Additional Compatibility Information—provides additional information and discussions of compatibility presented largely in narrative form.

Other Information—contains any relevant auxiliary information concerning the drug that does not fall into the previous categories.

The Listing of Concentration

The concentrations of all admixtures in intravenous solutions in the tables (Table 1 and Table 2) generally have been indicated in terms of concentration per liter (L) to facilitate comparison of the various studies. In some cases, this may result in amounts of the drug that are greater or lesser than those normally administered (as when the recommended dose is tested in 100 mL of vehicle), but the listings do accurately reflect the actual concentrations tested, expressed in standardized terms. Concentration may be expressed as a percentage for certain drugs or solutions (e.g., dextran, hetastarch, mannitol, lipid emulsion) to reflect the style commonly used to express concentration for these products.

For studies involving syringes, the actual amounts used are indicated. The volumes are also listed if available.

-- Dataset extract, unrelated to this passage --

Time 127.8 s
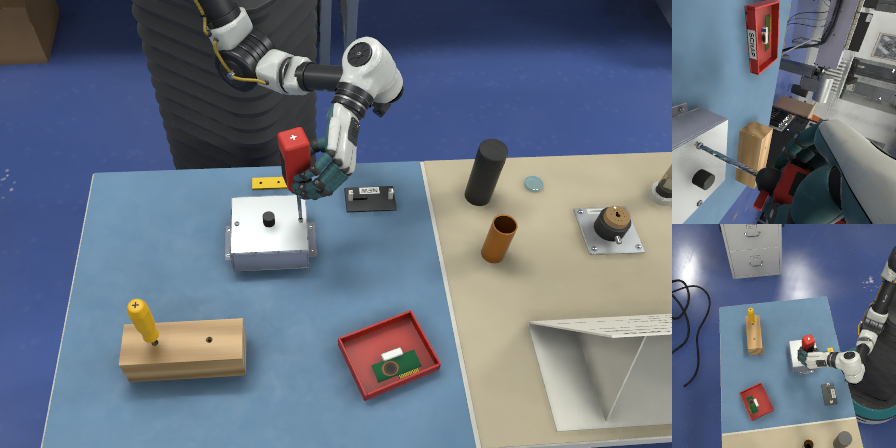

For studies of actual or simulated Y-site injection of drugs, the concentrations are cited in terms of concentration per mL of each drug solution prior to mixing at the Y-site. Most published research reports have presented the drug concentrations in this manner, and ASHP® Injectable Drug Information™ follows this convention. For those few published reports that presented the drug concentrations after mixing at the Y-site, the concentrations have been recalculated to be consistent with the more common presentation style to maintain the consistency of presentation in ASHP® Injectable Drug Information™. Note that the Y-Site Injection Compatibility table is designed with the assumption of a 1:1 mixture of the subject drug and infusion solution or admixture. For citations reporting other than a 1:1 mixture, the actual amounts tested are specifically noted.

Designating Compatibility or Incompatibility

Each summary of a published research report appearing in the Compatibility Information tables bears a compatibility indicator (C, I, or ?). A report receives a designation of C when the study results indicate that compatibility of the test samples existed under the test conditions. If the study determined an incompatibility existed under the test conditions, then an I designation is assigned for the ASHP® Injectable Drug Information™ entry for that study result. A designation of ? indicates that the test result does not clearly fit either the compatibility or incompatibility definition. Specific standardized guidelines are used to assign these compatibility designations and are described below. The citation is designated as a report of compatibility when results of the original article indicated one or more of the following criteria were met:

  1. Physical or visual compatibility of the combination was reported (no visible or electronically detected indication of particulate formation, haze, precipitation, color change, or gas evolution).
  2. Stability of the components for at least 24 hours in an admixture under the specified conditions was reported (decomposition of 10% or less).
  3. Stability of the components for the entire test period, although in some cases it was less than 24 hours, was reported (time periods less than 24 hours have been noted).

The citation is designated as a report of incompatibility when the results of the original article indicated either or both of the following criteria were met:

  1. A physical or visual incompatibility was reported (visible or electronically detected particulate formation, haze, precipitation, color change, or gas evolution).
  2. Greater than 10% decomposition of one or more components in 24 hours or less under the specified conditions was reported (time periods less than 24 hours have been noted).

Reports of test results that do not clearly fit into the compatibility or incompatibility definitions cannot be designated as either. These are indicated with a question mark.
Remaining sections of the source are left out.